Comments on three papers from the Conference on Computational Complexity

Michael Saks is Chair of the Program Committee of this year’s Conference on Computational Complexity (CCC). He was helped by Paul Beame, Lance Fortnow, Elena Grigorescu, Yuval Ishai, Shachar Lovett, Alexander Sherstov, Srikanth Srinivasan, Madhur Tulsiani, Ryan Williams, and Ronald de Wolf. I have no doubt that they were faced with many difficult decisions—no doubt some worthy papers could not be included. The program committee’s work does not completely end after the list of accepted papers is posted, but it is not too early to thank them all for their hard work in putting together a terrific program.

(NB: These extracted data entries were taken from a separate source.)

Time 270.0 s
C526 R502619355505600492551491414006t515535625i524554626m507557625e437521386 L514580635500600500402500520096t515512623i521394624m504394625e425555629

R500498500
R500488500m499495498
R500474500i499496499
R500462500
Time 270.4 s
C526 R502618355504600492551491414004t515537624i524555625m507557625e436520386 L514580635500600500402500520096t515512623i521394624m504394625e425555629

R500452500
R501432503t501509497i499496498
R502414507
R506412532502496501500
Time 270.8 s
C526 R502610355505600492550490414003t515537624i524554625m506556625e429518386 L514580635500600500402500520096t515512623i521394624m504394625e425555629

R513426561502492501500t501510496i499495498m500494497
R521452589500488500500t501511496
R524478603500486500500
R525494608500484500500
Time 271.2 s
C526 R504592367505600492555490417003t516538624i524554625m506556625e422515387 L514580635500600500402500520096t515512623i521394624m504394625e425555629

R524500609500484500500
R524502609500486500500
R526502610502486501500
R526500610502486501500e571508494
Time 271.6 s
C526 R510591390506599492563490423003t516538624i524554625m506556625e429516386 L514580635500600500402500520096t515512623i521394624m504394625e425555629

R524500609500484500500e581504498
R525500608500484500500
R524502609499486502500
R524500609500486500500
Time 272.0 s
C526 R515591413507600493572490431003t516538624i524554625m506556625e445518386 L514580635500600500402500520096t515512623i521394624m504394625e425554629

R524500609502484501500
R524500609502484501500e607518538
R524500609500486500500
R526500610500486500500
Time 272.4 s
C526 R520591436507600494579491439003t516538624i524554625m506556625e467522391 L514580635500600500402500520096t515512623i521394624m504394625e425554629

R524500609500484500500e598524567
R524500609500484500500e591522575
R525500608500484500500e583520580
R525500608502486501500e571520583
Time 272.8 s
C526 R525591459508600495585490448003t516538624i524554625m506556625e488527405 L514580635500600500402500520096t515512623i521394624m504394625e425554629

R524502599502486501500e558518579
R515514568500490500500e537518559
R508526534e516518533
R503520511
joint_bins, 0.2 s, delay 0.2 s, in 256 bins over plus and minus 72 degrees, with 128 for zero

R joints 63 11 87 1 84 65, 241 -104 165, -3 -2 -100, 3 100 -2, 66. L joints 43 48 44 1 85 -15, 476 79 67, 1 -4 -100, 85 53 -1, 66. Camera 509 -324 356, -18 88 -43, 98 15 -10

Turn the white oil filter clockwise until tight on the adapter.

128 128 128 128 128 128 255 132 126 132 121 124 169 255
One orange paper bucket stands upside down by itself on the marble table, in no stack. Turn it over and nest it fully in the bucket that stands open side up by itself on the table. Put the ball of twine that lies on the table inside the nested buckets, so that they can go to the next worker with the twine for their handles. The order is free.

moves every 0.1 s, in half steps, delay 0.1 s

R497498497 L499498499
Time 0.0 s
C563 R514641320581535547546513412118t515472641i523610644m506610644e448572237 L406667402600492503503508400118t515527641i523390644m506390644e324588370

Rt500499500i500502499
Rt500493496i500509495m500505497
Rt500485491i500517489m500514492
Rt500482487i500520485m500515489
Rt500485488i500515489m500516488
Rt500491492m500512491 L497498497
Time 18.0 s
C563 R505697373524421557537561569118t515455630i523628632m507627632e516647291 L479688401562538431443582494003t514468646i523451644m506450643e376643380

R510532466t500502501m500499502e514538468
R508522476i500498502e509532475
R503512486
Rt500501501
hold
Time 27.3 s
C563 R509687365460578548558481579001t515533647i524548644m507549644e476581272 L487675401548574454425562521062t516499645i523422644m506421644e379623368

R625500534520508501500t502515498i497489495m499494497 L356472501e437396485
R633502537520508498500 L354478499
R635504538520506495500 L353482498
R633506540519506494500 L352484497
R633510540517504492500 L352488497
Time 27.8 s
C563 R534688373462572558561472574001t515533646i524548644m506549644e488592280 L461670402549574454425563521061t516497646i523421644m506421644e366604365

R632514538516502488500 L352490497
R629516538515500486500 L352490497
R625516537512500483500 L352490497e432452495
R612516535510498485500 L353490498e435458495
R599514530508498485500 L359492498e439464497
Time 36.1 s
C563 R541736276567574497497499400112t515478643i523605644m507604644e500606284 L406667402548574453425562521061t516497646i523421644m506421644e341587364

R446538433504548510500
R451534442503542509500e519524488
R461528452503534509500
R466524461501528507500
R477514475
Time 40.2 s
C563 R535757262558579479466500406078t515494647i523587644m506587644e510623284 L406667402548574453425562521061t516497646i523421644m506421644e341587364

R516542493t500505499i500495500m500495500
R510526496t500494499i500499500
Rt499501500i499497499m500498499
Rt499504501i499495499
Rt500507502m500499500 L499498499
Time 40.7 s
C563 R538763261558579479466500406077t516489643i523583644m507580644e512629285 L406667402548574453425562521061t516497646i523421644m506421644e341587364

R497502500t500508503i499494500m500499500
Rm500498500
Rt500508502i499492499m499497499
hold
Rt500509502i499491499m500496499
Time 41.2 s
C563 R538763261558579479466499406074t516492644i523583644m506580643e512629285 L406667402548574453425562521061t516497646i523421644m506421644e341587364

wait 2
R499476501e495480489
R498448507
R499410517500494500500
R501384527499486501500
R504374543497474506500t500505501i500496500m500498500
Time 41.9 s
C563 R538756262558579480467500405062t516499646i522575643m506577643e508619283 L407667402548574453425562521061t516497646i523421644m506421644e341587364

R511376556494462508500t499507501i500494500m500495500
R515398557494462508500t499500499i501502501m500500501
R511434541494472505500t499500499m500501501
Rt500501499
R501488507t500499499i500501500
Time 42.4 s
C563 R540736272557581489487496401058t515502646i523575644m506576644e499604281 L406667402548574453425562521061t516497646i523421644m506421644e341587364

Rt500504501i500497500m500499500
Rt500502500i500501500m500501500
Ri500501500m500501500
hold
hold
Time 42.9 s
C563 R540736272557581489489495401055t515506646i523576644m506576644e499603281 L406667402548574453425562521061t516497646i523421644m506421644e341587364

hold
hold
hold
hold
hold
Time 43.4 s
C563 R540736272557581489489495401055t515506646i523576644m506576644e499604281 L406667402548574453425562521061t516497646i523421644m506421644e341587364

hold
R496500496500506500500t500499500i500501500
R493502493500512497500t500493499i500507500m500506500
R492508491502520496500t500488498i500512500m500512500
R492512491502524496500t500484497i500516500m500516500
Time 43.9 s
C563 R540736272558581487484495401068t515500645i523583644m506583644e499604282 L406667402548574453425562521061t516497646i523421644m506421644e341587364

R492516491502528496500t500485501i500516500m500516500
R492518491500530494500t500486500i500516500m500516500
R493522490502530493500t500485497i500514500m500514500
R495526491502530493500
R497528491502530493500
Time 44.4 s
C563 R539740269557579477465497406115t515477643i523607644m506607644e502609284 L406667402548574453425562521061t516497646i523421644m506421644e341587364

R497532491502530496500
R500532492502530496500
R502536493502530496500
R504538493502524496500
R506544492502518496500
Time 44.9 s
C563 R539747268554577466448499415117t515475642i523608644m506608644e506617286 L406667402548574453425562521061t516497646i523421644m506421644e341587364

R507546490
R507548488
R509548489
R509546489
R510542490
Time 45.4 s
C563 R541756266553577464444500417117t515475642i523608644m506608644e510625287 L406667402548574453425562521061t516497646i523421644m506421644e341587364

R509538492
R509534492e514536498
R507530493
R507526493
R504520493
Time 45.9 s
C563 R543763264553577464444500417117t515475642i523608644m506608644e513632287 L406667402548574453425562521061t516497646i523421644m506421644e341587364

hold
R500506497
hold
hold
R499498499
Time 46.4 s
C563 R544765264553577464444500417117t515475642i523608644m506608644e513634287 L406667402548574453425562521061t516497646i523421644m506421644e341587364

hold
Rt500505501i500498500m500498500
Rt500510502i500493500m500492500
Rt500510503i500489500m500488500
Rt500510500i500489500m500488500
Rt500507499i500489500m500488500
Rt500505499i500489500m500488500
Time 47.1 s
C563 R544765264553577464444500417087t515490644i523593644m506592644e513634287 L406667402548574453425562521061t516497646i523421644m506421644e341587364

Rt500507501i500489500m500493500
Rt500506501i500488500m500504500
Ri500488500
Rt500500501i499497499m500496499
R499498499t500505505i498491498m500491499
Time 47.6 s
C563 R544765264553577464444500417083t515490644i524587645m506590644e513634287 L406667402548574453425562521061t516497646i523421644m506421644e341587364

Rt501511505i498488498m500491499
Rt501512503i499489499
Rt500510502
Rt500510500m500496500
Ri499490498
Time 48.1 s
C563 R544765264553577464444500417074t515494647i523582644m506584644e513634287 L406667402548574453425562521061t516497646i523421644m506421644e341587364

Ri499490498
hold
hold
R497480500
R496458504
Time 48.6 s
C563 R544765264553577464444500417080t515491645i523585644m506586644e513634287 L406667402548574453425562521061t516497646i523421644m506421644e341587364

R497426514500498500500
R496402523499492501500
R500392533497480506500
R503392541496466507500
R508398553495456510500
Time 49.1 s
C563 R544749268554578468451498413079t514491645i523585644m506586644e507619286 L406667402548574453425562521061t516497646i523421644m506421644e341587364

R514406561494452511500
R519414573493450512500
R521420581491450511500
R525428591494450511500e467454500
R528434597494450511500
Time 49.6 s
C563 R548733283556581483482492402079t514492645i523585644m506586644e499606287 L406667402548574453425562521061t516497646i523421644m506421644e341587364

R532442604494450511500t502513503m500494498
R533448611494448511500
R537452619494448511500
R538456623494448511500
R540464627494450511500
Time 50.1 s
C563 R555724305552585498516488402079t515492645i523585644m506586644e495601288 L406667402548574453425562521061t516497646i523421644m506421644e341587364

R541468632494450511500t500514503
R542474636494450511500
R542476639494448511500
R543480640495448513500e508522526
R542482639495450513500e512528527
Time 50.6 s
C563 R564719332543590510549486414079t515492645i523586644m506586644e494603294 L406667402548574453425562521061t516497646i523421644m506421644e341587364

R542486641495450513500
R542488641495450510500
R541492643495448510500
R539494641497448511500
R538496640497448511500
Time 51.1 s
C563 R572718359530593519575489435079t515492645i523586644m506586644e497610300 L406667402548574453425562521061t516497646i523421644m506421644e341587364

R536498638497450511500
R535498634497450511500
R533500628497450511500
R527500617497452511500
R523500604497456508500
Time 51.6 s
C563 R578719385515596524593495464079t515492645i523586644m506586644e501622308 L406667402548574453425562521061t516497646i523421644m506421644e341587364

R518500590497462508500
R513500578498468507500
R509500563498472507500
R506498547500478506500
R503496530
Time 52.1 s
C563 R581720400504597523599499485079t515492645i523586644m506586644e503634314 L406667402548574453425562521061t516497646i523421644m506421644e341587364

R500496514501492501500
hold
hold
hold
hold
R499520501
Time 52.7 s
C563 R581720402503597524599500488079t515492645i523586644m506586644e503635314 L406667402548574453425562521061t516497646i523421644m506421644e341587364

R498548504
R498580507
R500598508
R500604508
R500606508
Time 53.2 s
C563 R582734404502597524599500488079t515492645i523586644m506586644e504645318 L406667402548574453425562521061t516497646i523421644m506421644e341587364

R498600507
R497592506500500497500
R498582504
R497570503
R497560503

Today I wish to highlight three papers from the list of accepted ones.

The biggest danger in selecting three is that I will disappoint the authors of the remaining ${29-3}$ papers. Of course that assumes that they care what we say at GLL, so perhaps there is really no danger. In any event I selected the papers because they caught my immediate fancy. I plan on discussing others later on, but let’s just look at these now. Two concern favorite problems of mine, and the third is an amazing result—in my opinion.

Of course as a PC member, Mike was not allowed to submit a paper, so it follows that he is not an author of any of the CCC papers we mention. But one of his recent papers, with Ankur Moitra of Princeton IAS, appeals to me as an example of learning from the past. Their paper analyzes an old algorithm for learning a distribution from random samples to show that it runs in polynomial time, and beefs it up to apply in more-general cases. Their proof uses linear programming duality and analyzes invertible matrices that have bad condition numbers, something Ken and I have been thinking about in connection with the Jacobian Conjecture and other matters. Their paper appeared at FOCS 2013.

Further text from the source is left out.